Título: Tribunal Supremo permite que Chávez comece 4º mandato sem tomar posse
Autor: Lamdrinkas, Roberto
Fonte: O Estado de São Paulo, 10/01/2013, Internacional, p. A11

Venezuela. Corte decide que novo período do presidente no poder se inicia hoje, mas juramento ocorrerá "em data a ser agendada; para juizes, ida de bolivariano a Cuba não representa nem mesmo uma ausência temporária - que abriria contagem para falta absoluta em 180 dias

Numa decisão controvertida, a Sala Constitucional do Tri­bunal Supremo de Justiça da Venezuela (TSJ) conferiu lega­lidade ontem ao adiamento da posse do presidente Hugo Chá­vez e esclareceu que seu novo mandato - o quarto consecuti­vo, obtido com a vitória eleito­ral de 7 de outubro - começa hoje, mesmo em sua ausência.

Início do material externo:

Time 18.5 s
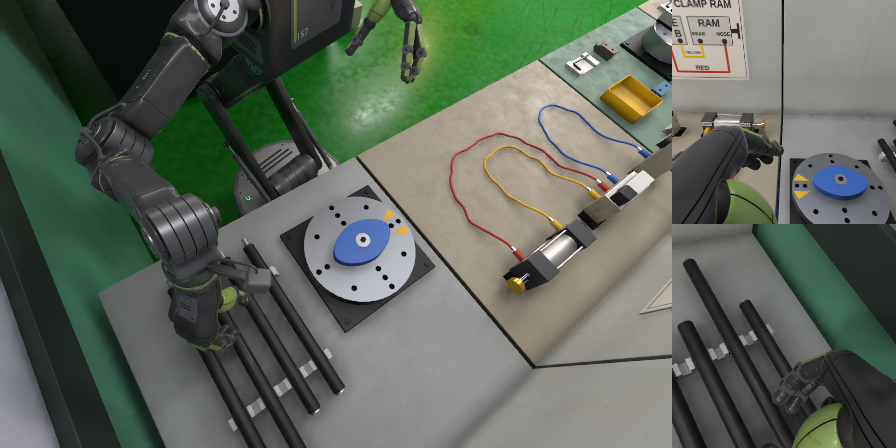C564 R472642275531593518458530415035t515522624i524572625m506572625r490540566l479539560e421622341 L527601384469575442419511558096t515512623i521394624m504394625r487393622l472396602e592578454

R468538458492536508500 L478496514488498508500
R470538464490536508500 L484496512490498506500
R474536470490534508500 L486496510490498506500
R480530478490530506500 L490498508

Chávez foi operado dia 11 de dezembro em Cuba.

A presidente do tribunal, Lui­sa Estella Morales, anunciou a sentença que interpretou o Arti­go 231 da Constituição - segun­do o qual Chávez deveria prestar juramento hoje na Assembleia Nacional (AN) para assumir seu novo mandato acrescentando que não há um prazo interposto para que o presidente cumpra o ritual de transição ante o pró­prio TSJ.

Na véspera, a Assembleia ha­via recebido uma carta na qual o vice-presidente Nicolás Maduro transmitia mensagem de Chá­vez que pedia o adiamento da ce­rimônia de posse - pedido apro­vado por aclamação.

Na entrevista coletiva que se seguiu à leitura da sentença do TSJ, a juíza Luisa Estella acres­centou que a Sala Constitucio­nal entendeu que não há razão para que a falta de um funcioná­rio da república seja considerada automaticamente ausência tem­porária nem discutiu o mérito da necessidade da formação de uma junta médica para atestar as condições de saúde do presiden­te. Foi mais longe: disse que o pedido de licença por "ausência temporária" teria de ser feito pe­lo próprio presidente.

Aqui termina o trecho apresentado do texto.